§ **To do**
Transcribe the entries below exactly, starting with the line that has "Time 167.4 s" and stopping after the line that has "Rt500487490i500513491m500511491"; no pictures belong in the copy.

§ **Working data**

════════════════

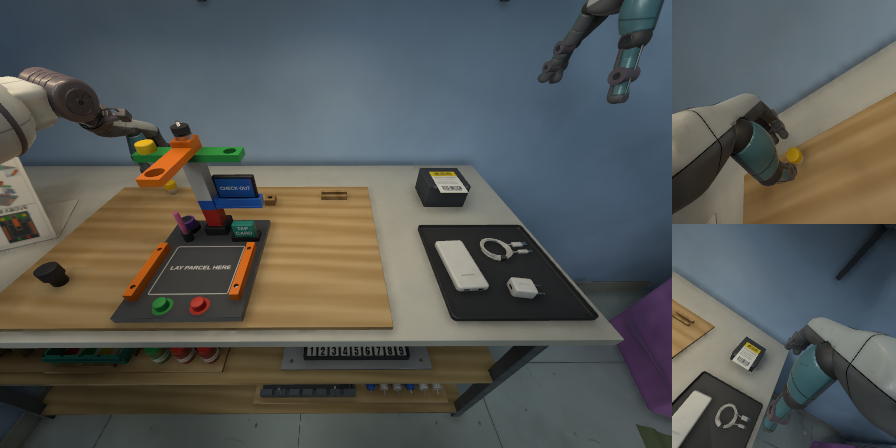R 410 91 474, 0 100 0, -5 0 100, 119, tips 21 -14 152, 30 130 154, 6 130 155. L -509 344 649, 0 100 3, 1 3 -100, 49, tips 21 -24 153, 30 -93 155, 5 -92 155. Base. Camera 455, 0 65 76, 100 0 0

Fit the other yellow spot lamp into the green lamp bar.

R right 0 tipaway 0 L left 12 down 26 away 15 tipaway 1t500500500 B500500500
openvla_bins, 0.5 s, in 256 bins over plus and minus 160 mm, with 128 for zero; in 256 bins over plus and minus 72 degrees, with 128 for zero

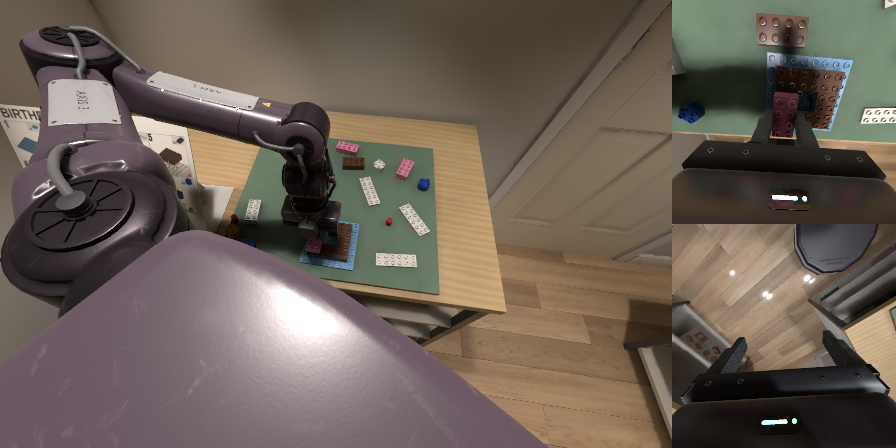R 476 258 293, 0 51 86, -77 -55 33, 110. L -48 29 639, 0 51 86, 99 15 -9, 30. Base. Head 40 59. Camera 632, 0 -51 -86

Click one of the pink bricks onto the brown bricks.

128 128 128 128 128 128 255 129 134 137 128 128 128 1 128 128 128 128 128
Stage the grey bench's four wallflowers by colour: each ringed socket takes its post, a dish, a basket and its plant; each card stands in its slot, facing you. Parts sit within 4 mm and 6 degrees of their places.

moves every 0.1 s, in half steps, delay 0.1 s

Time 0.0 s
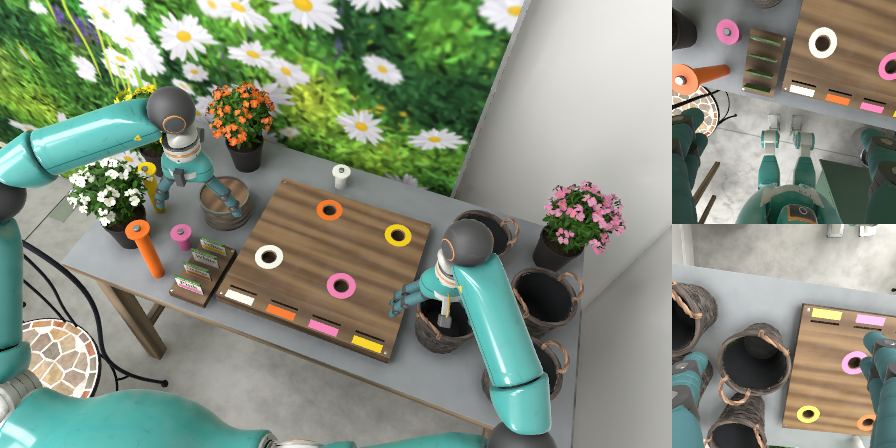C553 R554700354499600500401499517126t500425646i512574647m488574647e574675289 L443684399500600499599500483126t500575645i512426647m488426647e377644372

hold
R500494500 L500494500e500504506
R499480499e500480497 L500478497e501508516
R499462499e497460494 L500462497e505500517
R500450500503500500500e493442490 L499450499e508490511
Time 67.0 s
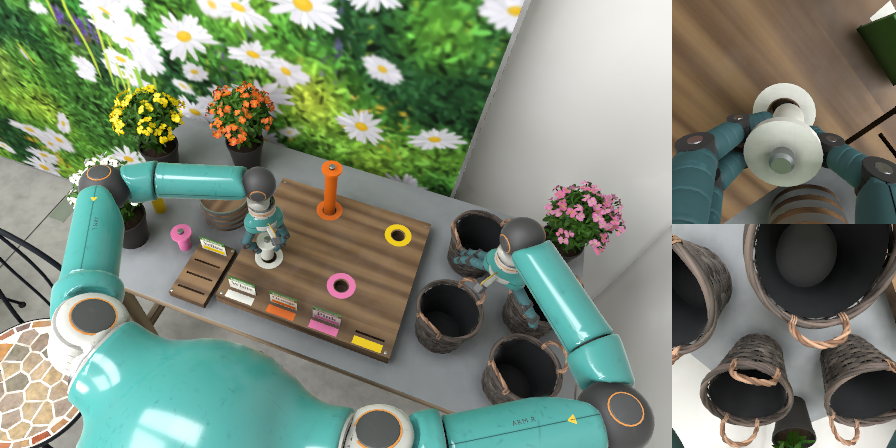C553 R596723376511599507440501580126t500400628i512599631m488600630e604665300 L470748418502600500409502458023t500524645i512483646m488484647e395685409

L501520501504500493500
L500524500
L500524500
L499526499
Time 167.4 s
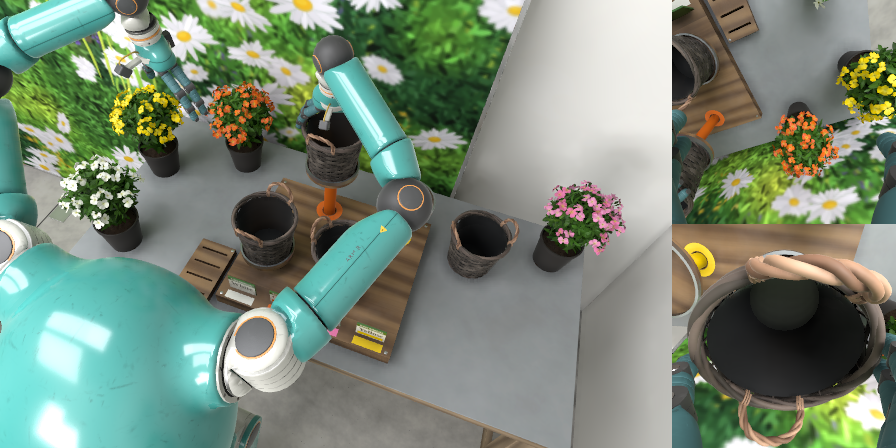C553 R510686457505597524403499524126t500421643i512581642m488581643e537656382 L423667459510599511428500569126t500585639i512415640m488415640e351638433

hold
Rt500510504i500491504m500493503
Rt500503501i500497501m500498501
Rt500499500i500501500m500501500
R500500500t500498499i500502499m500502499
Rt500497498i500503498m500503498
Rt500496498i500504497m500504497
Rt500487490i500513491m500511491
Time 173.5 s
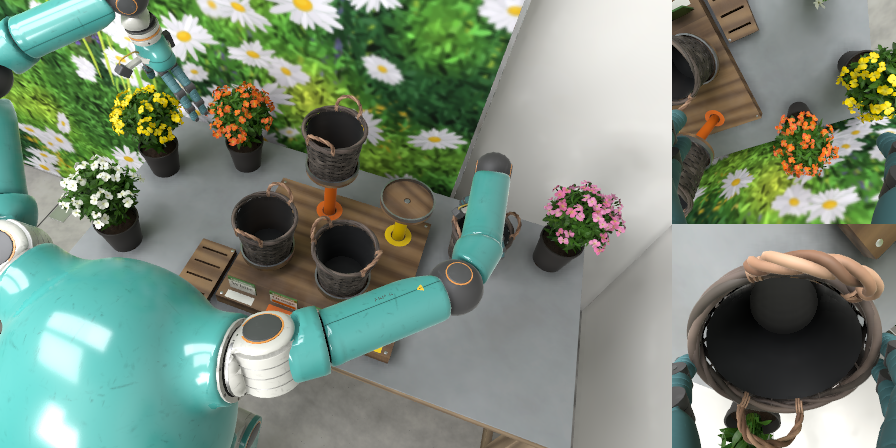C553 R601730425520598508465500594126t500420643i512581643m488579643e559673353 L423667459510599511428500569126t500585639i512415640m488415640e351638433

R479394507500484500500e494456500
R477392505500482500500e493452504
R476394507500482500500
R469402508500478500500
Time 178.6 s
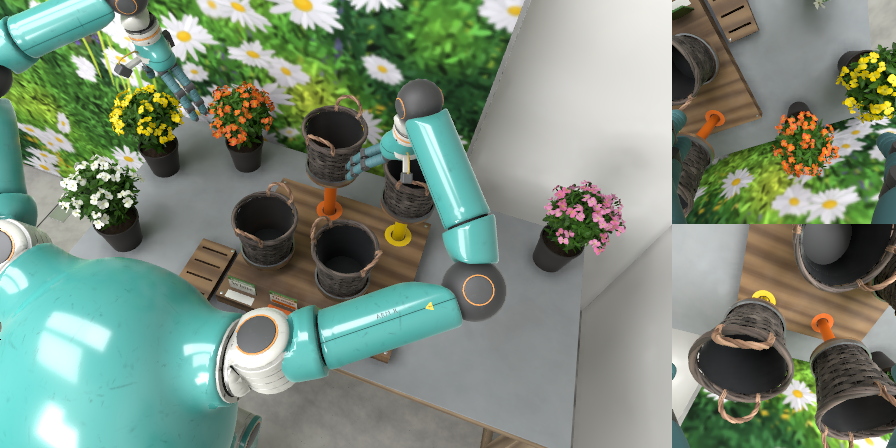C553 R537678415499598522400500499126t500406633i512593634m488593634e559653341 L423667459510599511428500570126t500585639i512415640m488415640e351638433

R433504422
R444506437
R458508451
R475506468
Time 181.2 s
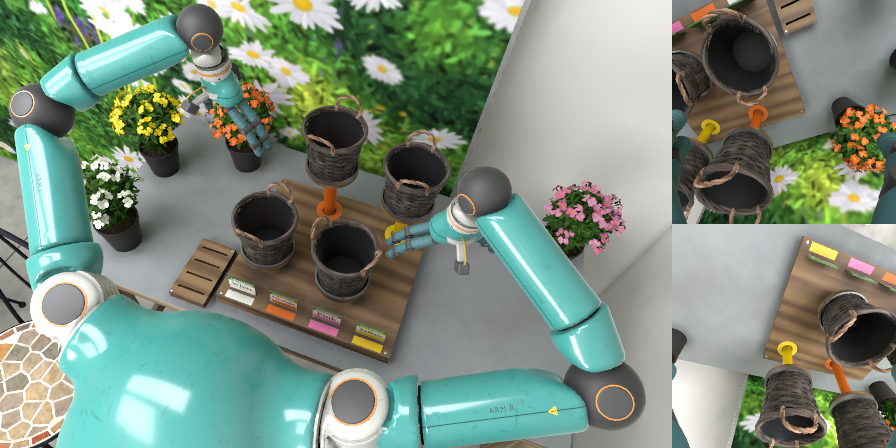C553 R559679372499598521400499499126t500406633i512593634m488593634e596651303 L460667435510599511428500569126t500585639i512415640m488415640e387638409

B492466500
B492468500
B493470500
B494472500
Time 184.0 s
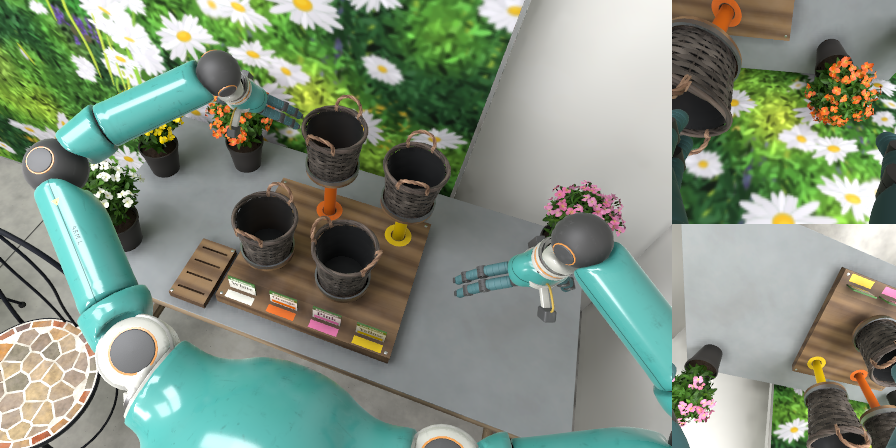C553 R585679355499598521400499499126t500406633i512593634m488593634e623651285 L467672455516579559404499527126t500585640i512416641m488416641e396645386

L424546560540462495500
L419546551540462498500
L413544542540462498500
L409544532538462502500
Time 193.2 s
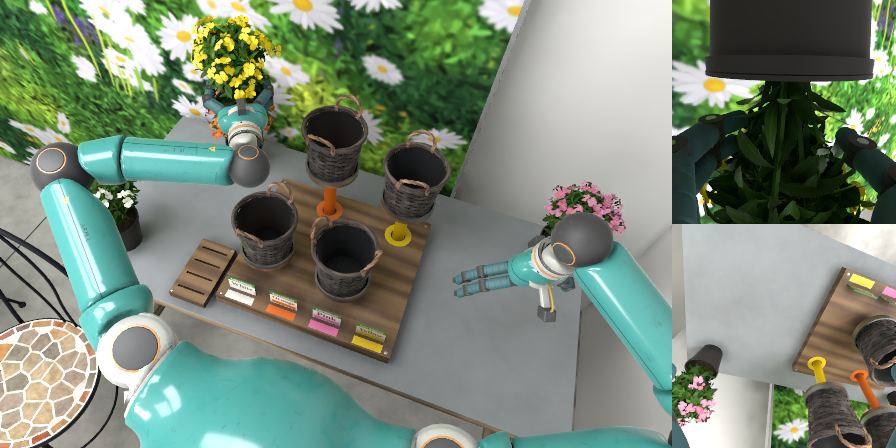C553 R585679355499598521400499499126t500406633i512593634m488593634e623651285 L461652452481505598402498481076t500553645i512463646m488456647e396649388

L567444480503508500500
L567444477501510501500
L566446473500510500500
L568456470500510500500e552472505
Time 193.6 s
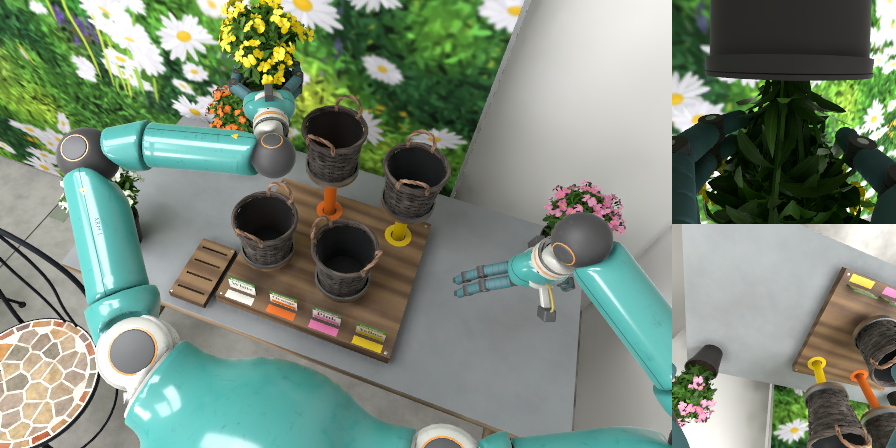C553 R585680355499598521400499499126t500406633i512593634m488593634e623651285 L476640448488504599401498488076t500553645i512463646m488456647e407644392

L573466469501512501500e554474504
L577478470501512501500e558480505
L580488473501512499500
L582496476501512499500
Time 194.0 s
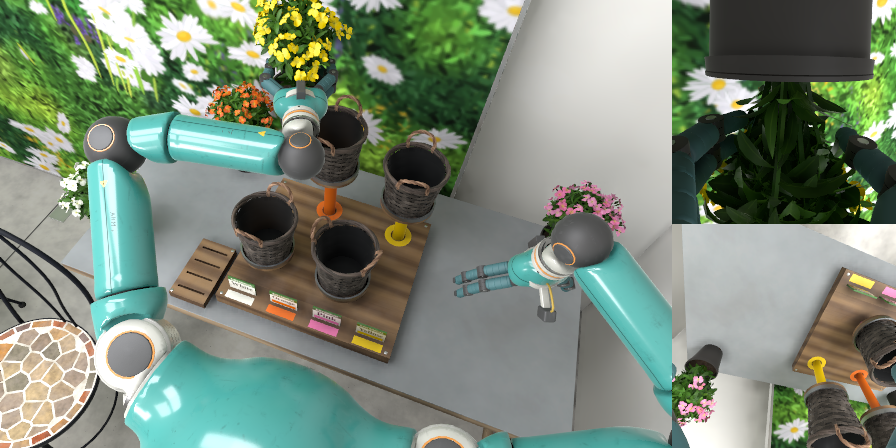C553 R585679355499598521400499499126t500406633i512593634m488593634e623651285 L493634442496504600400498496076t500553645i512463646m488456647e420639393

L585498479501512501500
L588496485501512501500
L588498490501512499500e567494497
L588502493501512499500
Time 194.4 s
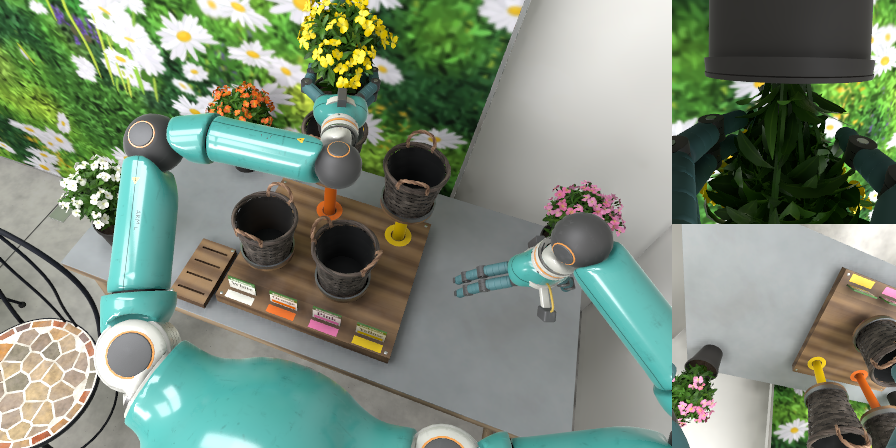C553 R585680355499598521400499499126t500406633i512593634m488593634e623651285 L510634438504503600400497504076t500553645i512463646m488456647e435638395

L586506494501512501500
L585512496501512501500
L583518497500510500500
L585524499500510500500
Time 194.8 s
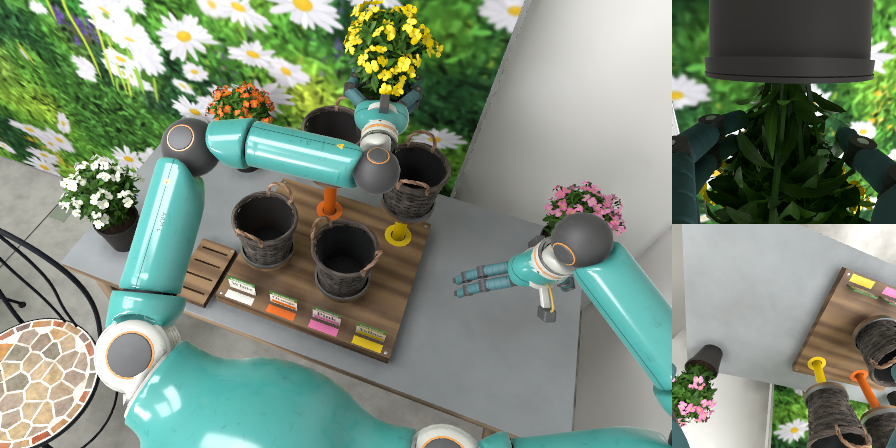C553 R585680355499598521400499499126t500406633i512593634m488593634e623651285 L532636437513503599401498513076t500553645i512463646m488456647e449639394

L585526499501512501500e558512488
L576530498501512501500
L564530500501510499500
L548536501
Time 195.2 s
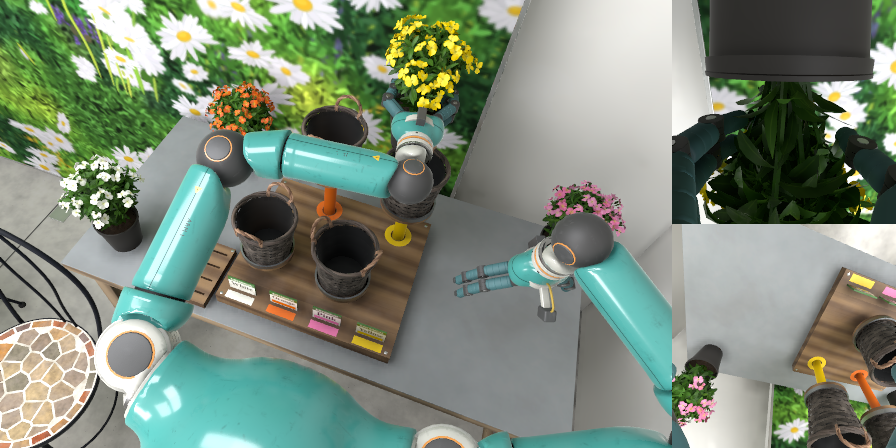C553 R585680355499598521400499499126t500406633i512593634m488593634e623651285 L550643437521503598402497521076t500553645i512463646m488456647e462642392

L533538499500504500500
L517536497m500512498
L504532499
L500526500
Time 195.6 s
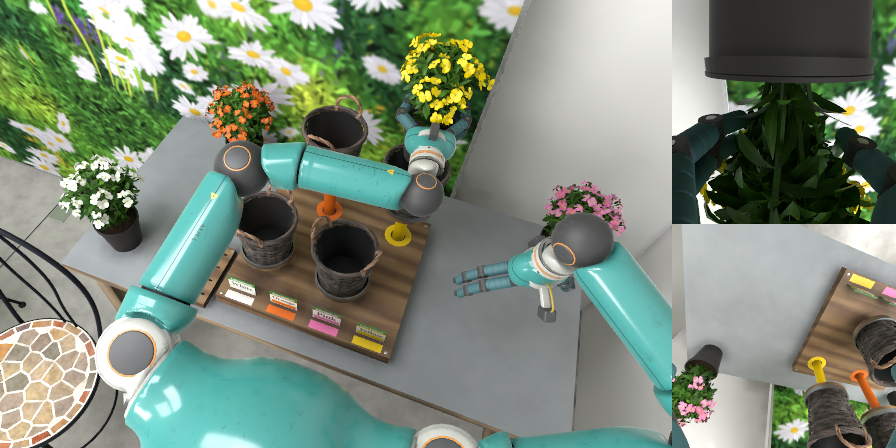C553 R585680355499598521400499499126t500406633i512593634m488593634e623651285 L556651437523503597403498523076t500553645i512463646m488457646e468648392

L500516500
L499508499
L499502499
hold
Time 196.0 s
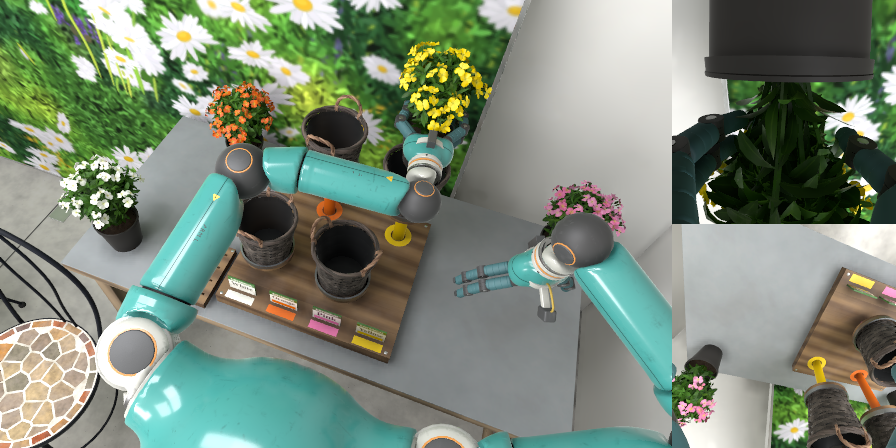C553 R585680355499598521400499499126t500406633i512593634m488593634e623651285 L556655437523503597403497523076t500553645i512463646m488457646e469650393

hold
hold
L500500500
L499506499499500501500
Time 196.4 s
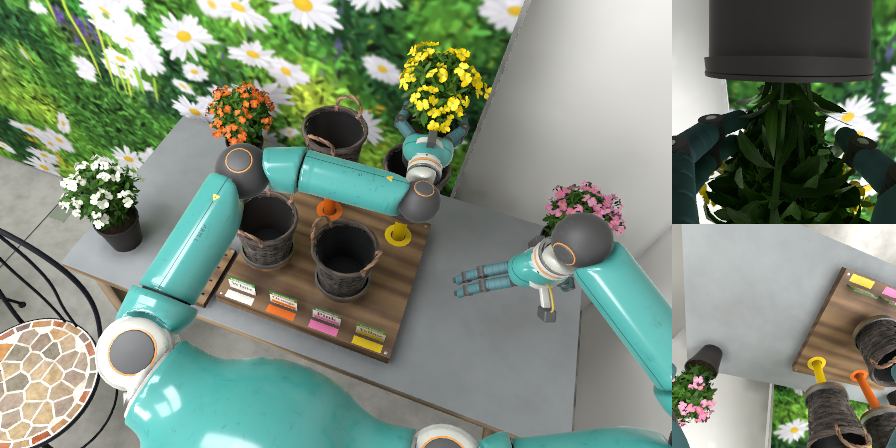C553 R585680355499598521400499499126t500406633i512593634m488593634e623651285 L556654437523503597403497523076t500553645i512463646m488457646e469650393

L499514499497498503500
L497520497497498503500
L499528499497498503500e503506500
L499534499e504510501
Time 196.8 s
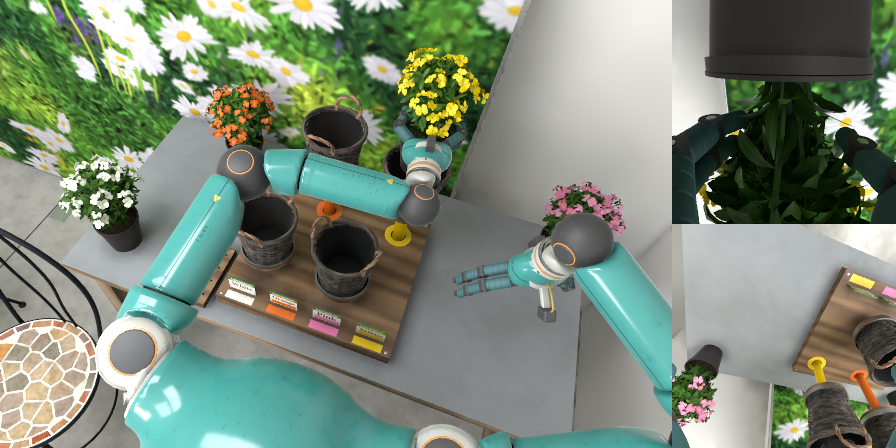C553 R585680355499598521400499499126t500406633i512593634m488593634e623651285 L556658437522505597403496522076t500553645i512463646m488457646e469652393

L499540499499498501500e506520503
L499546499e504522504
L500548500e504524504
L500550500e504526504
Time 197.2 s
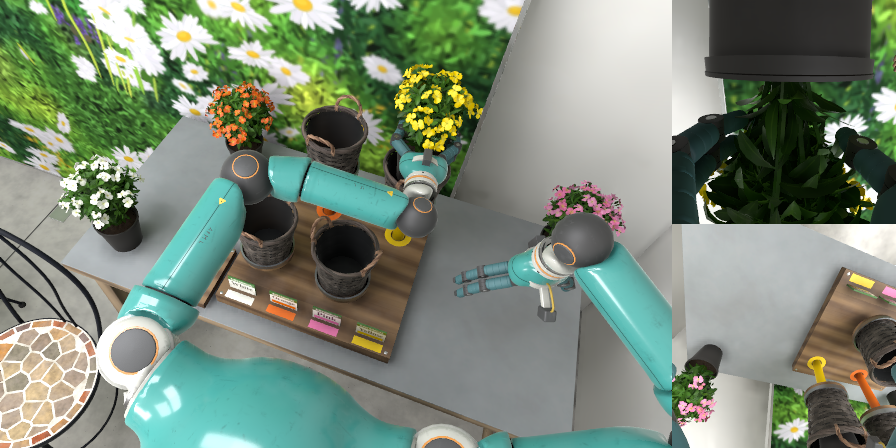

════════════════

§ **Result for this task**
Time 167.4 s
C553 R510686457505597524403499524126t500421643i512581642m488581643e537656382 L423667459510599511428500569126t500585639i512415640m488415640e351638433

hold
Rt500510504i500491504m500493503
Rt500503501i500497501m500498501
Rt500499500i500501500m500501500
R500500500t500498499i500502499m500502499
Rt500497498i500503498m500503498
Rt500496498i500504497m500504497
Rt500487490i500513491m500511491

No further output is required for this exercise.